6) Retention of Title

If the Seller provides performance before full payment, title to the goods remains with the Seller until full payment is received.

7) Warranty Liability

Unless otherwise stated, statutory warranty rules apply:
7.1 For entrepreneurs: Seller may choose remedy, warranty period is one year for new goods, no warranty for used goods, and replacement does not restart the warranty period.
7.2 These limitations do not apply to liability for damages, fraudulent concealment of defects, defects in building materials, or digital elements.
7.3 Statutory recourse claims remain unaffected.
7.4 Merchants must inspect goods and report defects under § 377 HGB; failure to do so is considered acceptance.
7.5 Consumers should report visible transport damage and inform the Seller.

8) Limitation of Liability

8.1 Unlimited liability for intent, gross negligence, bodily injury, statutory guarantees, or mandatory liability (e.g. product liability).
8.2 For other negligent breaches of essential contractual duties, liability is limited to typical, foreseeable damage. Essential duties are those that enable proper contract performance and on which customers rely.
8.3 Liability is otherwise excluded.
8.4 These provisions also apply to Seller’s agents and legal representatives.

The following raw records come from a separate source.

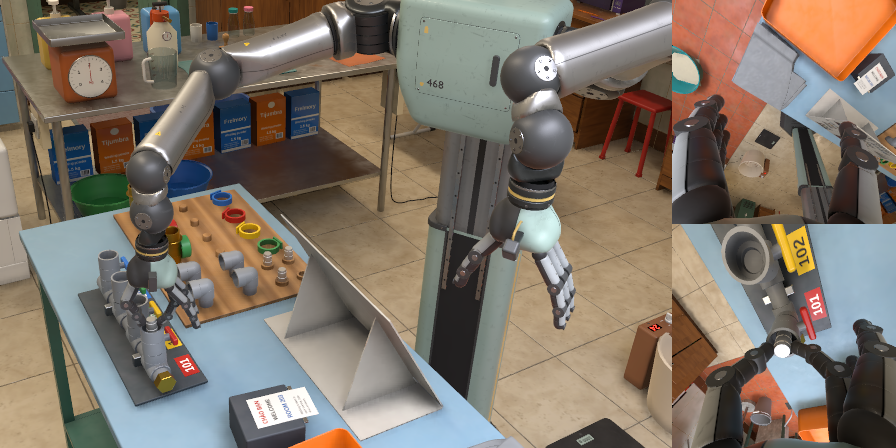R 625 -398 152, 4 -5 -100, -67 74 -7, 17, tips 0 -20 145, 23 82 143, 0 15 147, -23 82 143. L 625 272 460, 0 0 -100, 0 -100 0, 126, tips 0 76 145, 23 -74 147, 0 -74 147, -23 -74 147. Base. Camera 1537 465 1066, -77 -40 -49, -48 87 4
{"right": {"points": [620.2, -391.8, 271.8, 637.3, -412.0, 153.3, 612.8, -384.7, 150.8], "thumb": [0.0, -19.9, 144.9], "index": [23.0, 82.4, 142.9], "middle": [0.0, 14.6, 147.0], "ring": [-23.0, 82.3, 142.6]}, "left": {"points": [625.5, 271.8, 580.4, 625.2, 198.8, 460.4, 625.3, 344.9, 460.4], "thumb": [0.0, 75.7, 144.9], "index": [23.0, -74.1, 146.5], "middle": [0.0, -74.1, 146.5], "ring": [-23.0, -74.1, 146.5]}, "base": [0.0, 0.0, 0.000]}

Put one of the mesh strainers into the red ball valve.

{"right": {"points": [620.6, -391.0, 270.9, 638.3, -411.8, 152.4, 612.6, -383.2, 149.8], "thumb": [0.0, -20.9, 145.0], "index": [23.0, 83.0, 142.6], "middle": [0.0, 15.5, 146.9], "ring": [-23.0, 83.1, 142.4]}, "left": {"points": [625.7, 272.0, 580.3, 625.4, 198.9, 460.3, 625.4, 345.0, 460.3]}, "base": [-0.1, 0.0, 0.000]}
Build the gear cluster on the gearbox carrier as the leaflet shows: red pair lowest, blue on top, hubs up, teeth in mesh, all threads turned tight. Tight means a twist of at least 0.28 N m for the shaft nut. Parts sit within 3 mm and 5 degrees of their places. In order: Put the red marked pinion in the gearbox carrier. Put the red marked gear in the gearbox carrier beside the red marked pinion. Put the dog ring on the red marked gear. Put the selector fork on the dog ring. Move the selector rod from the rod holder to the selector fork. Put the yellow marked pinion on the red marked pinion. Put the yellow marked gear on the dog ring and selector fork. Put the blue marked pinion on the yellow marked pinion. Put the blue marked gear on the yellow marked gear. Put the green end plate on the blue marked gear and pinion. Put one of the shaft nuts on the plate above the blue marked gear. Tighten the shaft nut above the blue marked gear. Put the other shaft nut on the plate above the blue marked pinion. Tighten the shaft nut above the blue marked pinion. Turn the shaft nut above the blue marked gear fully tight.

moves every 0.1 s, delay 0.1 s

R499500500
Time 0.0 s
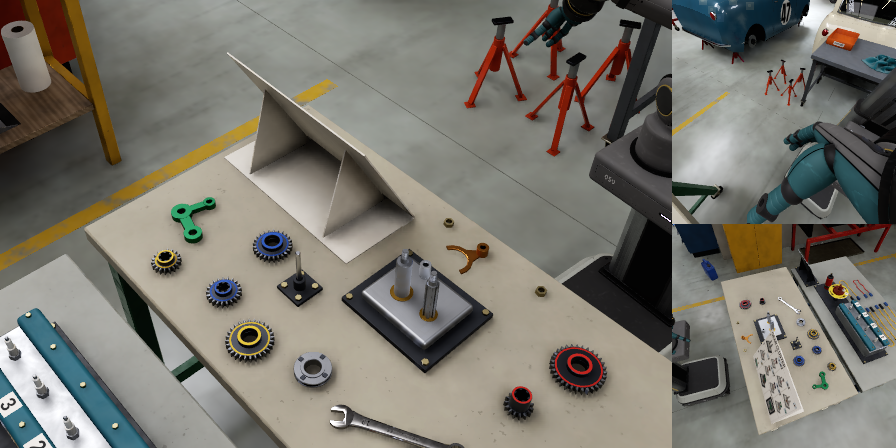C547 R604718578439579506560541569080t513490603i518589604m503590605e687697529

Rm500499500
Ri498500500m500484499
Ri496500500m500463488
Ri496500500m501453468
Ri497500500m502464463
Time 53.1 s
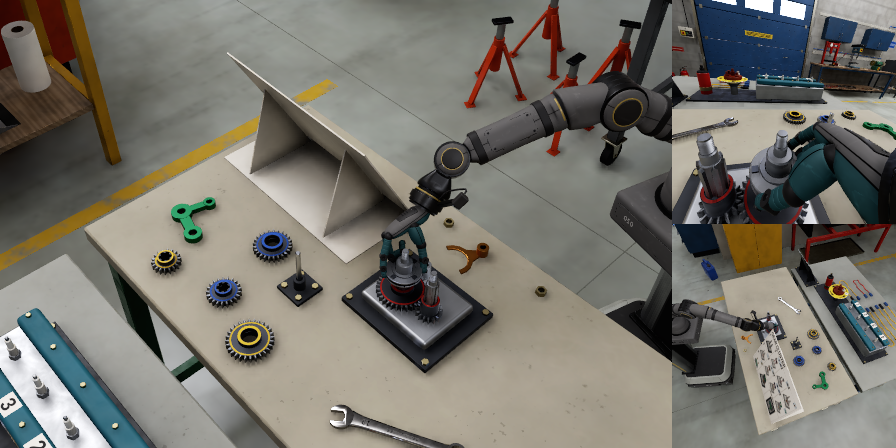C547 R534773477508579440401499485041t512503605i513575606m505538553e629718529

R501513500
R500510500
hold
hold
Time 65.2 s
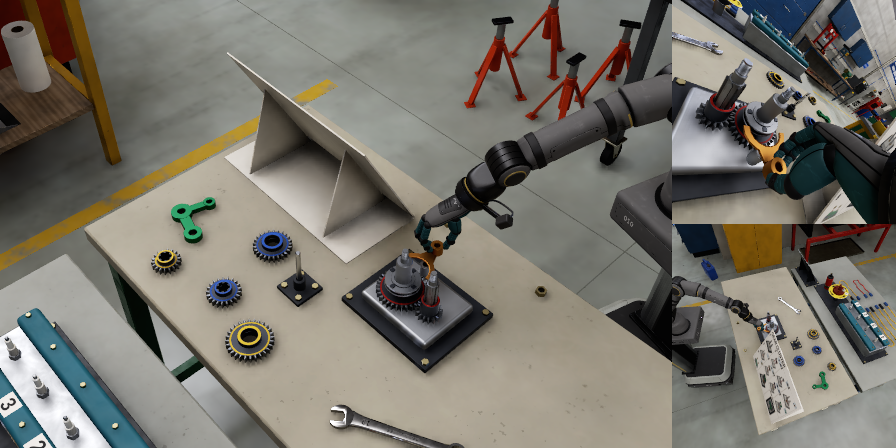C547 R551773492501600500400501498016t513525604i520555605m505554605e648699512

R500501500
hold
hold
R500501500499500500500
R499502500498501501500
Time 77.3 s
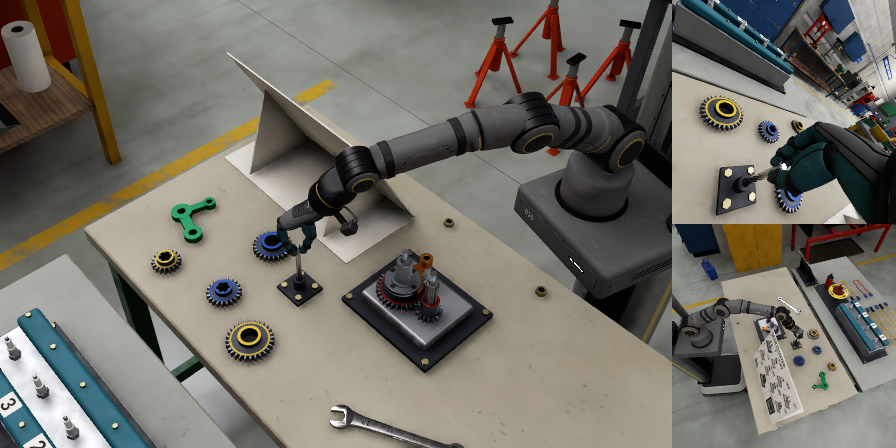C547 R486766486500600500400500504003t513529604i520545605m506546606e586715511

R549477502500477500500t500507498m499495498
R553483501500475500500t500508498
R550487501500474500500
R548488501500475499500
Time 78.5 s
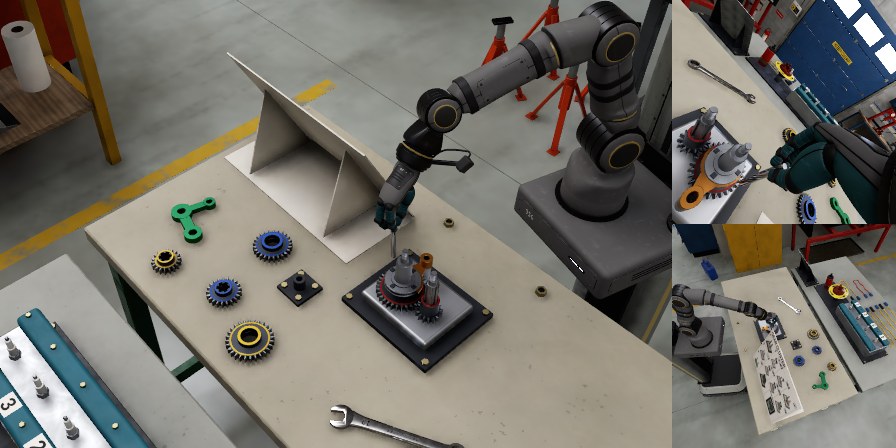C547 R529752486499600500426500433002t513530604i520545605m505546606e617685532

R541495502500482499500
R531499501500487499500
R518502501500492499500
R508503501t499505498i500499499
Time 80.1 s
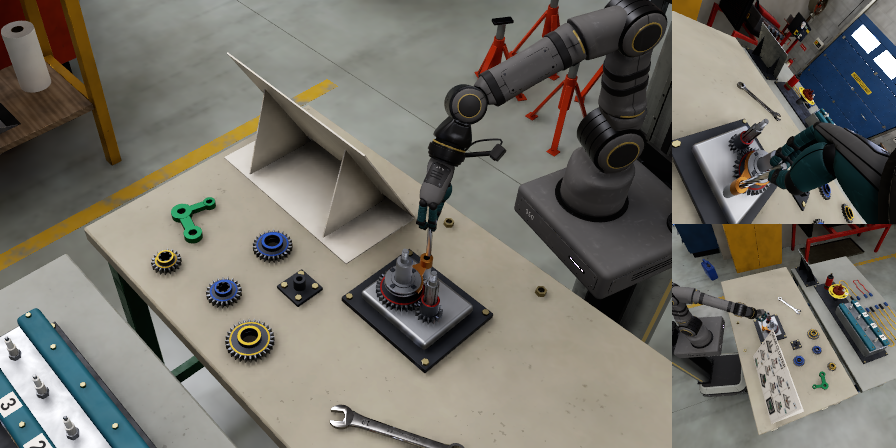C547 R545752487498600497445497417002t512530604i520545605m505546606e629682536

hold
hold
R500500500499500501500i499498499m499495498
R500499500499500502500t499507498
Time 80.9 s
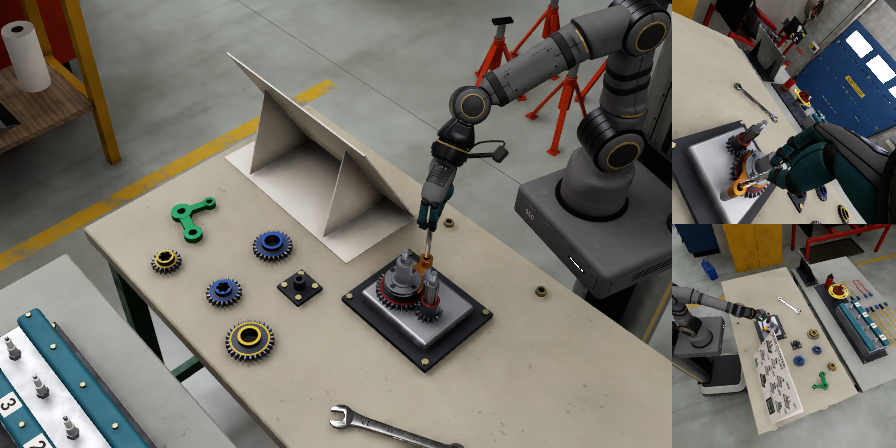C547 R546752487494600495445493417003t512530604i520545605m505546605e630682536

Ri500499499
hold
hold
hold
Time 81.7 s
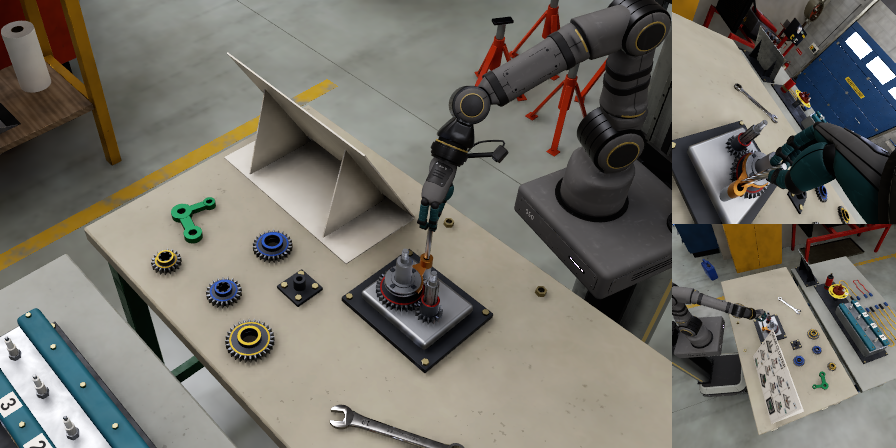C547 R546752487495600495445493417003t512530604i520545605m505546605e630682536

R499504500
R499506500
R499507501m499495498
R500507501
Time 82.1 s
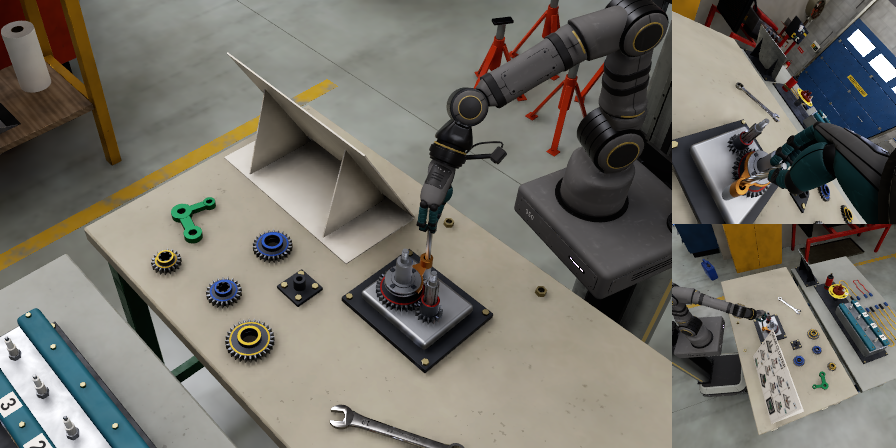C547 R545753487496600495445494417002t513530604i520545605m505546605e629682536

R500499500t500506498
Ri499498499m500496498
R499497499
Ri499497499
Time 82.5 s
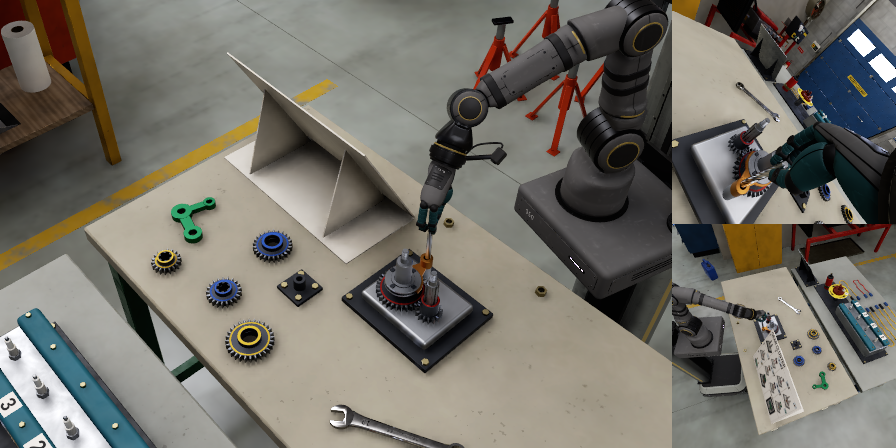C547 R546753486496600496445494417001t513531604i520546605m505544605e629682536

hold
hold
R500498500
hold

9) Distribution and (Re‑)Export Ban to Russia

9.1 Business customers must not directly or indirectly export goods to Russia that are subject to Article 12g of EU Regulation 833/2014.
9.2–9.3 Customers must monitor their downstream supply chain to ensure compliance.
9.4–9.6 Breach constitutes a material contractual violation and may trigger contract termination and penalties; customers must inform the Seller and provide compliance documentation on request within two weeks.

10) Applicable Law

German law applies, excluding the UN Sales Convention. For consumers, mandatory consumer protection laws of their country remain applicable.

11) Jurisdiction

For merchants or public-law entities in Germany, the Seller’s registered office is the exclusive jurisdiction. For those located outside Germany but acting in a commercial capacity, the Seller’s location remains exclusive jurisdiction. However, the Seller may also bring action at the Customer’s location.

12) Code of Conduct

The Seller adheres to Google Customer Review policies (see the specified Google support page).

13) Alternative Dispute Resolution

The Seller is neither willing nor obligated to participate in dispute resolution proceedings before a consumer arbitration board.